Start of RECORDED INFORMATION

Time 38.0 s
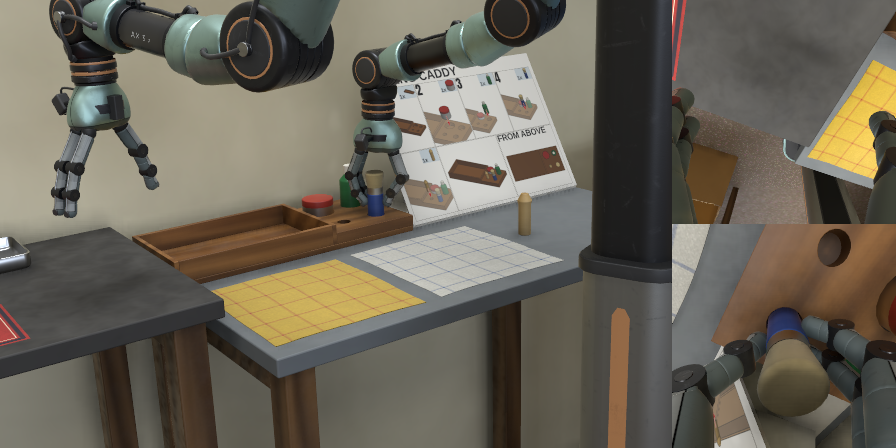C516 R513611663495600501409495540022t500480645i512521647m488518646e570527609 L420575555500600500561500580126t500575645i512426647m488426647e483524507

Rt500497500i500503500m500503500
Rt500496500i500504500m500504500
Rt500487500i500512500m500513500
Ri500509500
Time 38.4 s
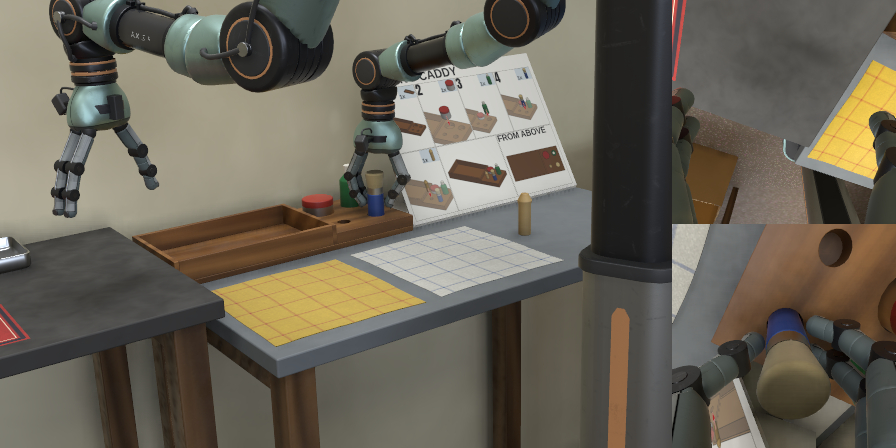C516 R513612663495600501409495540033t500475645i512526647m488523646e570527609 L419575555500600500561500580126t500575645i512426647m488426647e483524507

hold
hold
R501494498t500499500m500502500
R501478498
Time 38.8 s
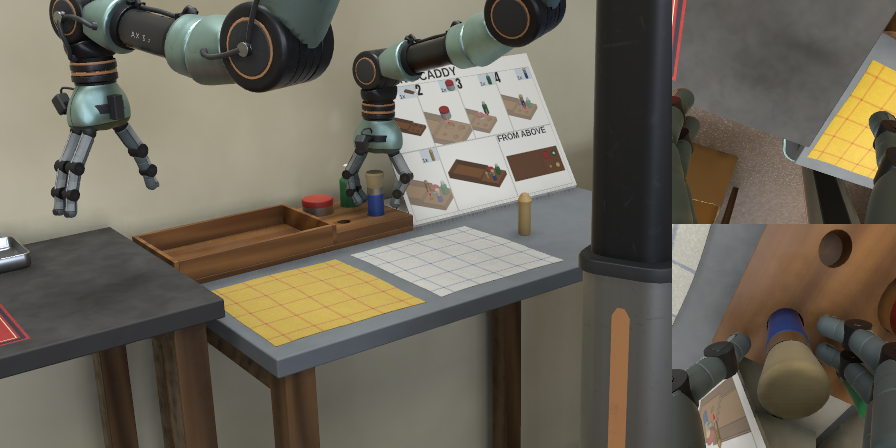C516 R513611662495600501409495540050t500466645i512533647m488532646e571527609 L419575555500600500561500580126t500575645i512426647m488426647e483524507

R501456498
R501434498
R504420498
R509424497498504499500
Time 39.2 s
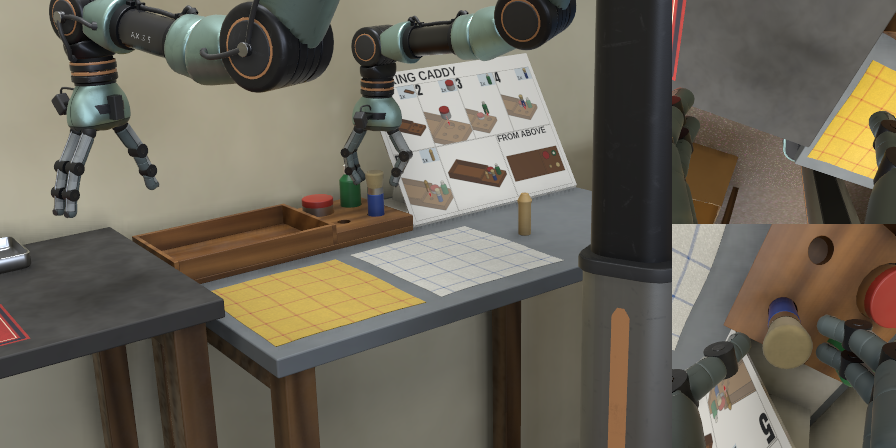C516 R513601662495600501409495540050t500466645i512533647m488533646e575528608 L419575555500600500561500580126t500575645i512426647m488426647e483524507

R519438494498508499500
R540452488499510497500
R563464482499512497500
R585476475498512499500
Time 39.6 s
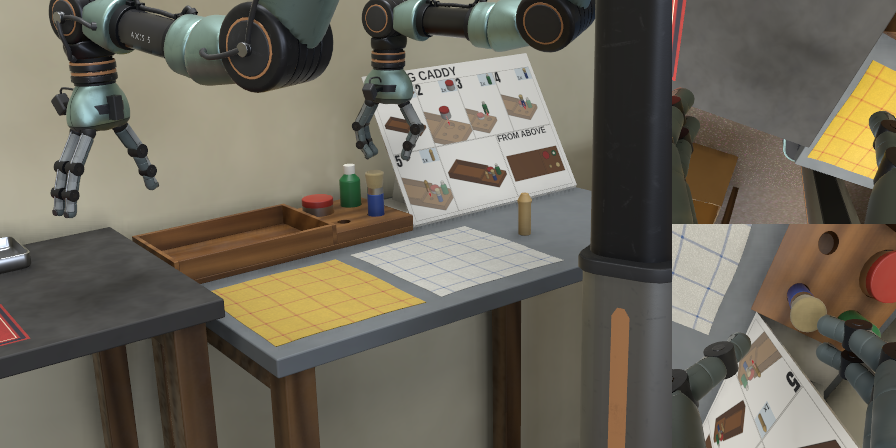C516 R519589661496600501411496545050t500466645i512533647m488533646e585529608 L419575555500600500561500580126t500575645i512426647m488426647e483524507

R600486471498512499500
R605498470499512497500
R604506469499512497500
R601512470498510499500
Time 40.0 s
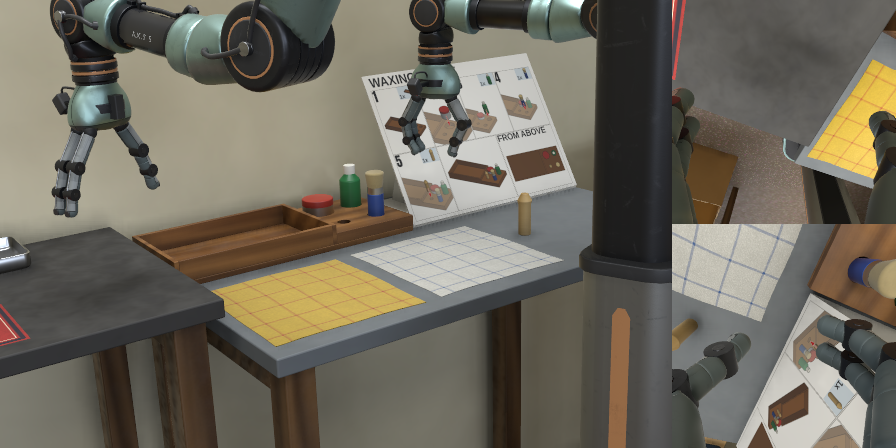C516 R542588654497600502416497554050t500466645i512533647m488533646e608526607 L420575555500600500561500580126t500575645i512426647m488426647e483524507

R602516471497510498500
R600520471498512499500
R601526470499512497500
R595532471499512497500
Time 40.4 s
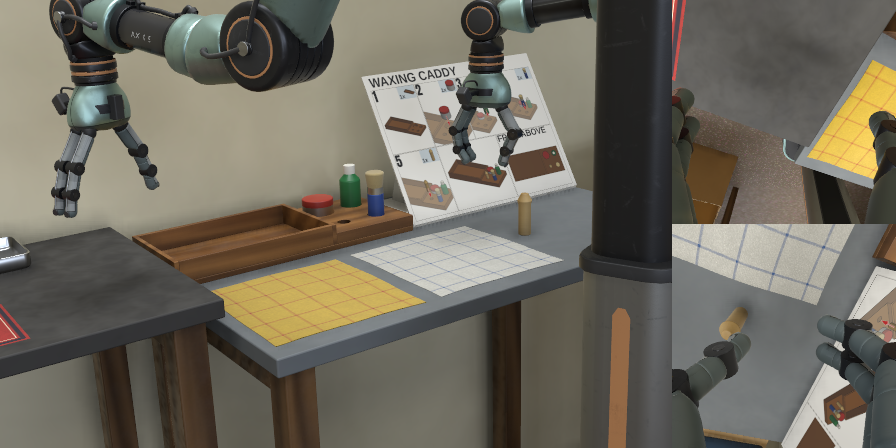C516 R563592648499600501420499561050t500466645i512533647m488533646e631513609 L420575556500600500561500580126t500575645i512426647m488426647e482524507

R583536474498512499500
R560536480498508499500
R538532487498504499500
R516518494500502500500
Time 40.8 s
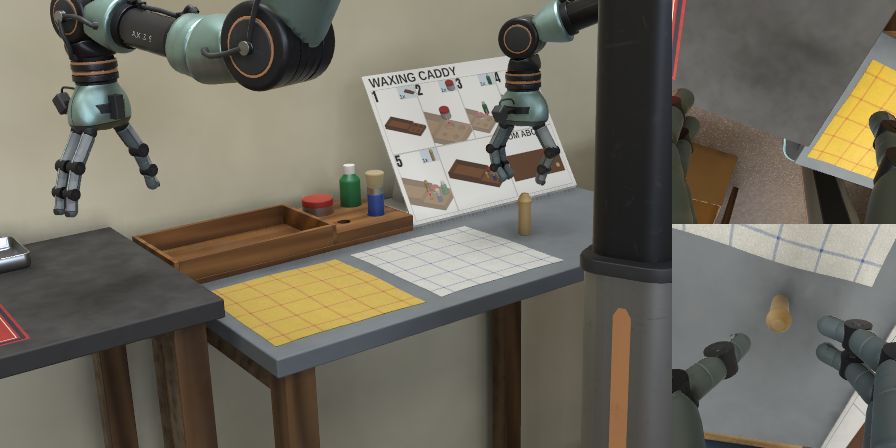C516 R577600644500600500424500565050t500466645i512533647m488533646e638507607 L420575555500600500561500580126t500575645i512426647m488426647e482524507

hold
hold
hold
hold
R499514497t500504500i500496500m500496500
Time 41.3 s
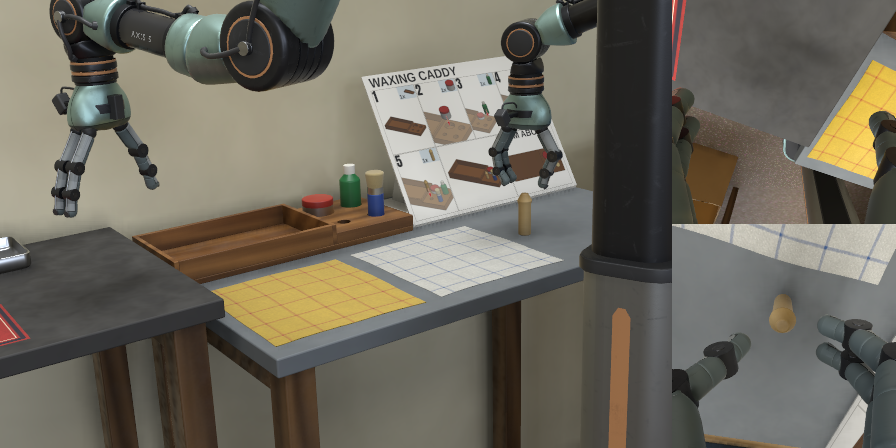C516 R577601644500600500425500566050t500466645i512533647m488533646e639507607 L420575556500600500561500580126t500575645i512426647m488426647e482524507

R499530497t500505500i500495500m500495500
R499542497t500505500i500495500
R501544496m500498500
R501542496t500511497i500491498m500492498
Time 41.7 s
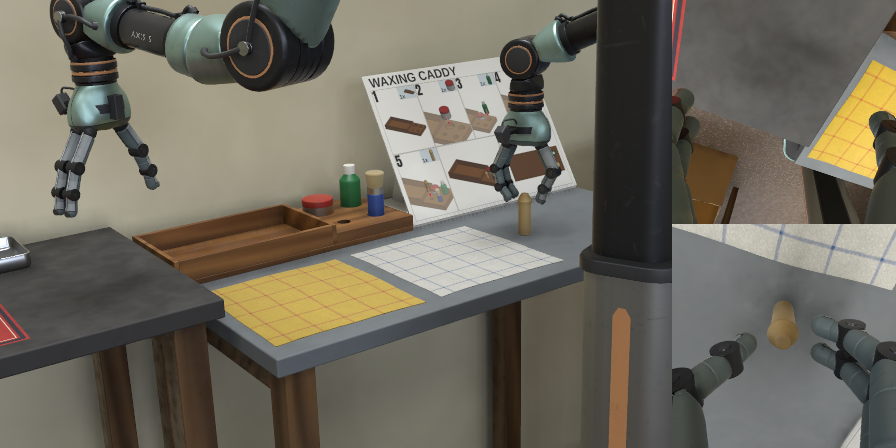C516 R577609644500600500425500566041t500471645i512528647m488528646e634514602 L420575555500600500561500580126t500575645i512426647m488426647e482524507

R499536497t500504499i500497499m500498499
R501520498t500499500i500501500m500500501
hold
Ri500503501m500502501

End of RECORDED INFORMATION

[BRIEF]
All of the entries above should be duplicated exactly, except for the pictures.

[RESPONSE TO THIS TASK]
Time 38.0 s
C516 R513611663495600501409495540022t500480645i512521647m488518646e570527609 L420575555500600500561500580126t500575645i512426647m488426647e483524507

Rt500497500i500503500m500503500
Rt500496500i500504500m500504500
Rt500487500i500512500m500513500
Ri500509500
Time 38.4 s
C516 R513612663495600501409495540033t500475645i512526647m488523646e570527609 L419575555500600500561500580126t500575645i512426647m488426647e483524507

hold
hold
R501494498t500499500m500502500
R501478498
Time 38.8 s
C516 R513611662495600501409495540050t500466645i512533647m488532646e571527609 L419575555500600500561500580126t500575645i512426647m488426647e483524507

R501456498
R501434498
R504420498
R509424497498504499500
Time 39.2 s
C516 R513601662495600501409495540050t500466645i512533647m488533646e575528608 L419575555500600500561500580126t500575645i512426647m488426647e483524507

R519438494498508499500
R540452488499510497500
R563464482499512497500
R585476475498512499500
Time 39.6 s
C516 R519589661496600501411496545050t500466645i512533647m488533646e585529608 L419575555500600500561500580126t500575645i512426647m488426647e483524507

R600486471498512499500
R605498470499512497500
R604506469499512497500
R601512470498510499500
Time 40.0 s
C516 R542588654497600502416497554050t500466645i512533647m488533646e608526607 L420575555500600500561500580126t500575645i512426647m488426647e483524507

R602516471497510498500
R600520471498512499500
R601526470499512497500
R595532471499512497500
Time 40.4 s
C516 R563592648499600501420499561050t500466645i512533647m488533646e631513609 L420575556500600500561500580126t500575645i512426647m488426647e482524507

R583536474498512499500
R560536480498508499500
R538532487498504499500
R516518494500502500500
Time 40.8 s
C516 R577600644500600500424500565050t500466645i512533647m488533646e638507607 L420575555500600500561500580126t500575645i512426647m488426647e482524507

hold
hold
hold
hold
R499514497t500504500i500496500m500496500
Time 41.3 s
C516 R577601644500600500425500566050t500466645i512533647m488533646e639507607 L420575556500600500561500580126t500575645i512426647m488426647e482524507

R499530497t500505500i500495500m500495500
R499542497t500505500i500495500
R501544496m500498500
R501542496t500511497i500491498m500492498
Time 41.7 s
C516 R577609644500600500425500566041t500471645i512528647m488528646e634514602 L420575555500600500561500580126t500575645i512426647m488426647e482524507

R499536497t500504499i500497499m500498499
R501520498t500499500i500501500m500500501
hold
Ri500503501m500502501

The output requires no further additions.